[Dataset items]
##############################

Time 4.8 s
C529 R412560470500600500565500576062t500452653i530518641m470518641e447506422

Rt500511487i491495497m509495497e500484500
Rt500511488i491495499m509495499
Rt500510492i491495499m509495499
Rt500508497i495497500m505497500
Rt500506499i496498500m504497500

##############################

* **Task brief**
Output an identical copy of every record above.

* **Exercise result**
Time 4.8 s
C529 R412560470500600500565500576062t500452653i530518641m470518641e447506422

Rt500511487i491495497m509495497e500484500
Rt500511488i491495499m509495499
Rt500510492i491495499m509495499
Rt500508497i495497500m505497500
Rt500506499i496498500m504497500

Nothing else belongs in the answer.